Chapter 2: Deep Learning Basics

In this chapter we explore fundamental concepts like Recurrent Neural Networks (RNNs), the attention mechanism, ELMo embeddings, and tokenization. Each concept serves as a building block in understanding how neural networks can comprehend and generate human language.

Chapter 02.01: Recurrent Neural Networks
Conventional Feed Forward Neural Networks don’t allow us to process sequential data, which is why we need Recurrent Neural Networks (RNNs) to handle text data. In this chapter we also get to know models that help us to overcome the limits of simple RNNs. You will learn about LSTMs and Bidirectional RNNs. LSTMs incorporate different gates that control the information flow of the network and allow us to model long term dependencies. Bidirectional RNNs introduce bidirectionality into the model, which allows it to not only learn from the left side but also from the right side context of sequential data
Chapter 02.02 Attention
This chapter will give you a first introduction into the concept of Attention, as introduced in [1]. Attention mechanisms allow neural networks to focus on specific parts of the input sequence, assigning varying degrees of importance to different elements, enhancing performance especially in tasks where long-range dependencies are crucial, overcoming limitations of LSTMs and vanilla bidirectional RNNs which struggle with retaining information across long sequences or capturing complex relationships between distant elements. This is achieved by dynamically weighting the importance of different parts of the input sequence during computation, enabling the model to attend to relevant information and effectively process inputs of varying lengths.
Chapter 02.03: ELMo
Here you will learn about ELMo (Embeddings from Language Models) [1], which is a deep contextualized word representation model that generates word embeddings by considering the entire input sentence, capturing complex linguistic features and contextual nuances. It accomplishes this by using a bidirectional LSTM (Long Short-Term Memory) network to generate contextualized word representations, where each word’s embedding is dynamically influenced by its surrounding context. This enables ELMo embeddings to capture polysemy, syntactic variations, and semantic nuances that traditional word embeddings like Word2vec or FastText may miss.

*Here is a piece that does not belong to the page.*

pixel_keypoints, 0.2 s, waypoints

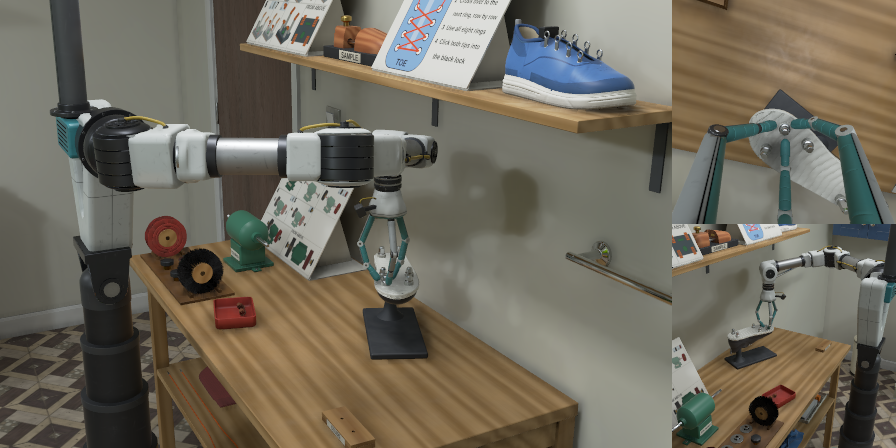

Chapter 02.04 Revisiting words: Tokenization
This chapter is about Tokenization, which is the process of breaking down a sequence of text into smaller, meaningful units, such as words or subwords, to facilitate natural language processing tasks. Various tokenization methods exist, including Byte Pair Encoding (BPE) [1] or WordPiece [2], each with its own approach to dividing text into tokens. BPE and WordPiece are subword tokenization techniques that iteratively merge frequent character sequences to form larger units, effectively capturing both common words and rare morphological variations.